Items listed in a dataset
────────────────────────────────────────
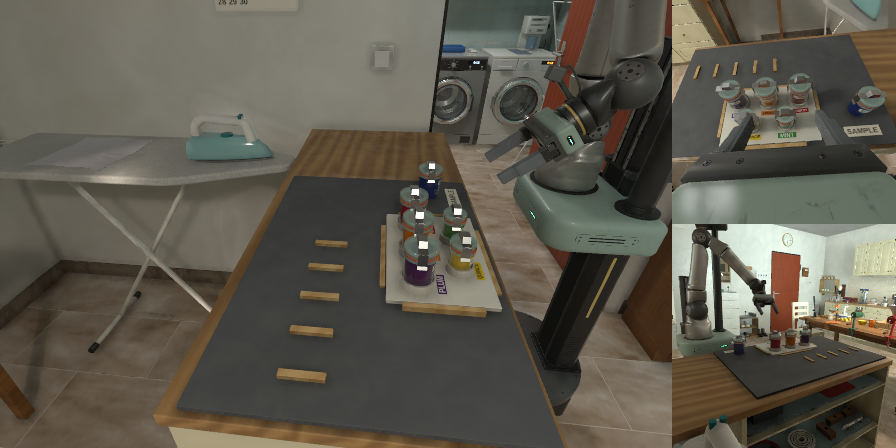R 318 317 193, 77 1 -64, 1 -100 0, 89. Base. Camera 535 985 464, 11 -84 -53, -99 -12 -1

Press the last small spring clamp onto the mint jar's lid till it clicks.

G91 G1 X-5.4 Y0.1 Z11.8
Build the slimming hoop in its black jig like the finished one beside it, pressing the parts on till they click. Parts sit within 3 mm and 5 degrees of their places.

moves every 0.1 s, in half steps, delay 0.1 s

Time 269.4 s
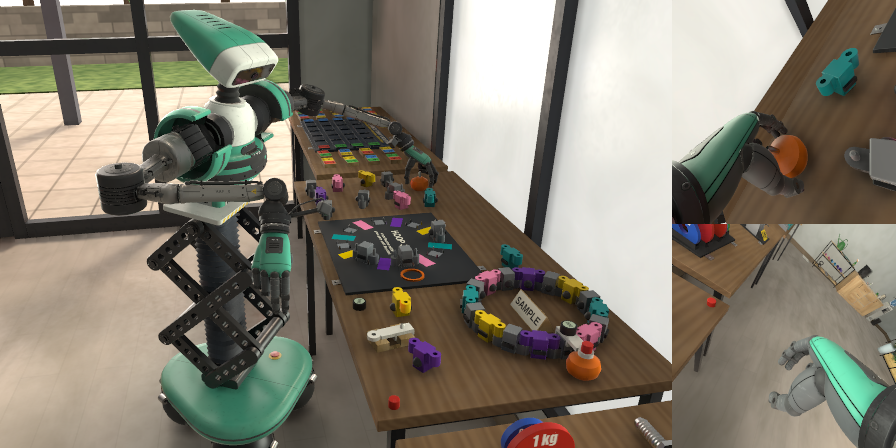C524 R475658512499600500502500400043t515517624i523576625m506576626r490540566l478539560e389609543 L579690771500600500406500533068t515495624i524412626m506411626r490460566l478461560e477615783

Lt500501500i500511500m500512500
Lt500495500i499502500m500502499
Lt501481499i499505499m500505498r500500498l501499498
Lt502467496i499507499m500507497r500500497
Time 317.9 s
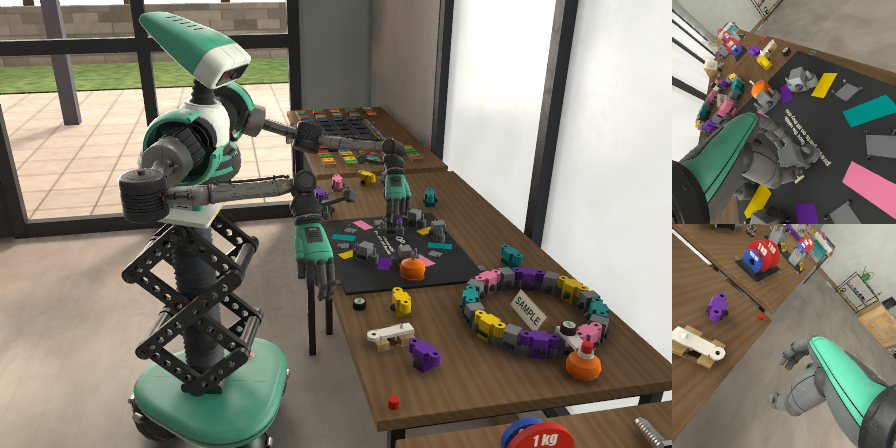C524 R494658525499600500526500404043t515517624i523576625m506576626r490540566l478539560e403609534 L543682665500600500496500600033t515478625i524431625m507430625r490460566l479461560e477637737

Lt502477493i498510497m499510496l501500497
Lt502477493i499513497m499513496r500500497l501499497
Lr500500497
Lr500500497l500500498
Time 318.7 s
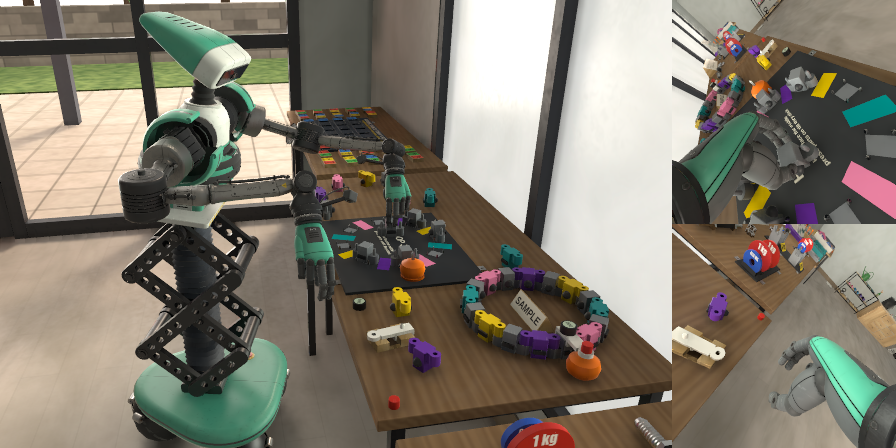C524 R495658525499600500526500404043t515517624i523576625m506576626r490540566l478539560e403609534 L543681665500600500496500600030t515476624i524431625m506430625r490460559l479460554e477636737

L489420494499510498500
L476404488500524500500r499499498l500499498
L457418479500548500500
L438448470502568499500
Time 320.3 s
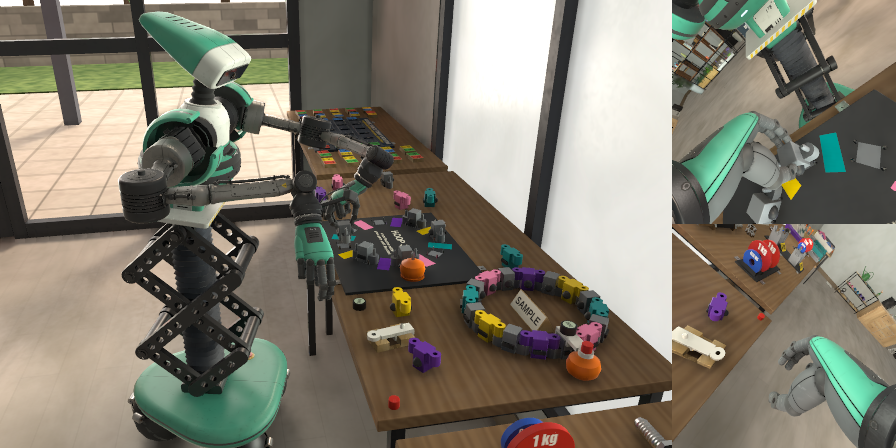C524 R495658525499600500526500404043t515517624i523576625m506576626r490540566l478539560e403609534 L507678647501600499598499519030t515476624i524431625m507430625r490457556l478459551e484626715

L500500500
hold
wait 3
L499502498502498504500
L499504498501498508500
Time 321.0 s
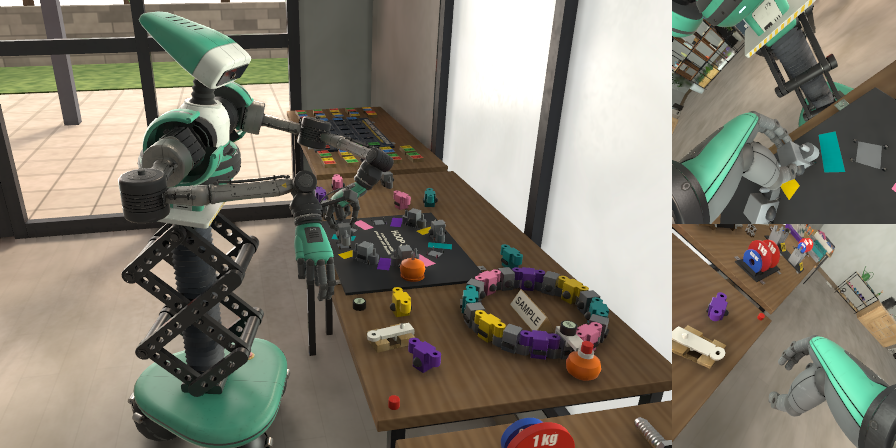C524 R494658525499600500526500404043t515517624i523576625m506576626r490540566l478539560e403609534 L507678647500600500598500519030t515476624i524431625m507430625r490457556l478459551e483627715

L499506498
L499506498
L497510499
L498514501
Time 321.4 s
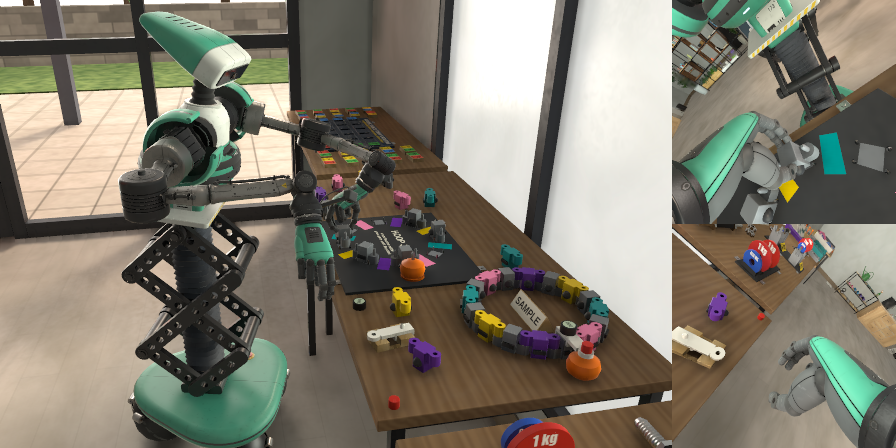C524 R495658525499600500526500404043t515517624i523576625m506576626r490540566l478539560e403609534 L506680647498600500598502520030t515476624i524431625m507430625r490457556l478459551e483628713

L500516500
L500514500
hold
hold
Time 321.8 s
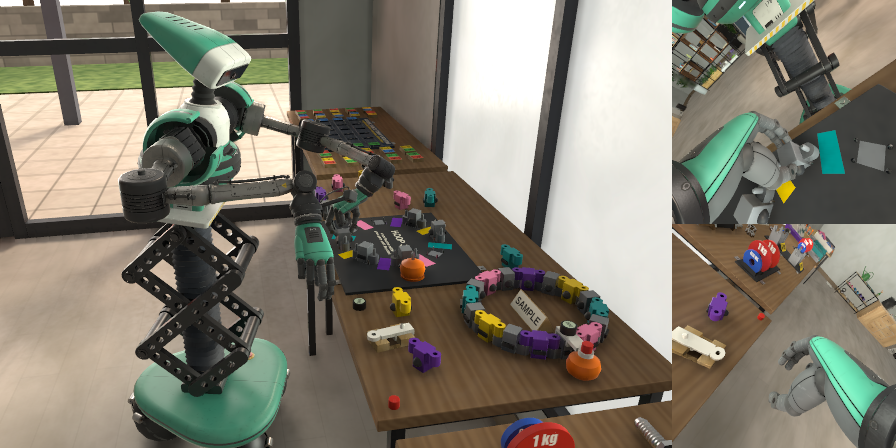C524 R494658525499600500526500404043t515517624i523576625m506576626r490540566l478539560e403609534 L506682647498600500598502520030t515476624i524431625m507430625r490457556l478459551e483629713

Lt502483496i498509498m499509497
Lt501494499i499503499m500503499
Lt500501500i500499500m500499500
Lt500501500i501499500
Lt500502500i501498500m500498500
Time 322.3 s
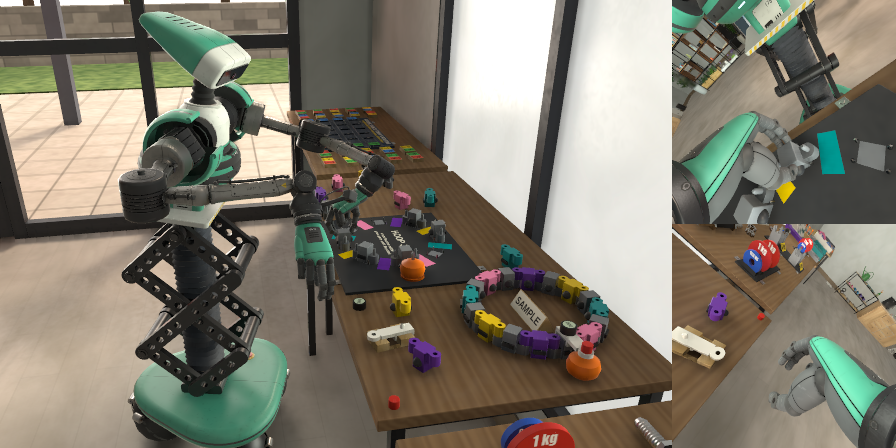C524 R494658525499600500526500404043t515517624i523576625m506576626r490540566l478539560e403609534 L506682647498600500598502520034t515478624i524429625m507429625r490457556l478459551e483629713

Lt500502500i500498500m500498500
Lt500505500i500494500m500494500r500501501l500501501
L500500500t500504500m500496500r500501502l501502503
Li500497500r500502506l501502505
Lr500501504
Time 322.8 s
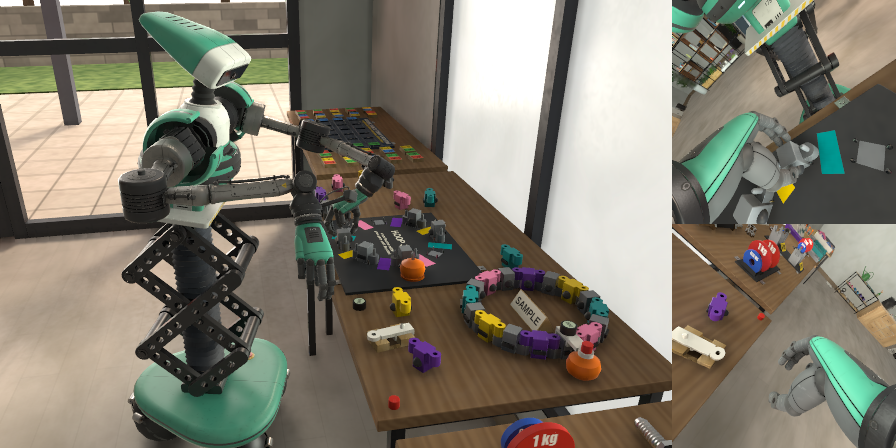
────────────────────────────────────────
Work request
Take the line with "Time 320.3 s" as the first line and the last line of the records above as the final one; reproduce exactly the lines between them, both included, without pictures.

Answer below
Time 320.3 s
C524 R495658525499600500526500404043t515517624i523576625m506576626r490540566l478539560e403609534 L507678647501600499598499519030t515476624i524431625m507430625r490457556l478459551e484626715

L500500500
hold
wait 3
L499502498502498504500
L499504498501498508500
Time 321.0 s
C524 R494658525499600500526500404043t515517624i523576625m506576626r490540566l478539560e403609534 L507678647500600500598500519030t515476624i524431625m507430625r490457556l478459551e483627715

L499506498
L499506498
L497510499
L498514501
Time 321.4 s
C524 R495658525499600500526500404043t515517624i523576625m506576626r490540566l478539560e403609534 L506680647498600500598502520030t515476624i524431625m507430625r490457556l478459551e483628713

L500516500
L500514500
hold
hold
Time 321.8 s
C524 R494658525499600500526500404043t515517624i523576625m506576626r490540566l478539560e403609534 L506682647498600500598502520030t515476624i524431625m507430625r490457556l478459551e483629713

Lt502483496i498509498m499509497
Lt501494499i499503499m500503499
Lt500501500i500499500m500499500
Lt500501500i501499500
Lt500502500i501498500m500498500
Time 322.3 s
C524 R494658525499600500526500404043t515517624i523576625m506576626r490540566l478539560e403609534 L506682647498600500598502520034t515478624i524429625m507429625r490457556l478459551e483629713

Lt500502500i500498500m500498500
Lt500505500i500494500m500494500r500501501l500501501
L500500500t500504500m500496500r500501502l501502503
Li500497500r500502506l501502505
Lr500501504
Time 322.8 s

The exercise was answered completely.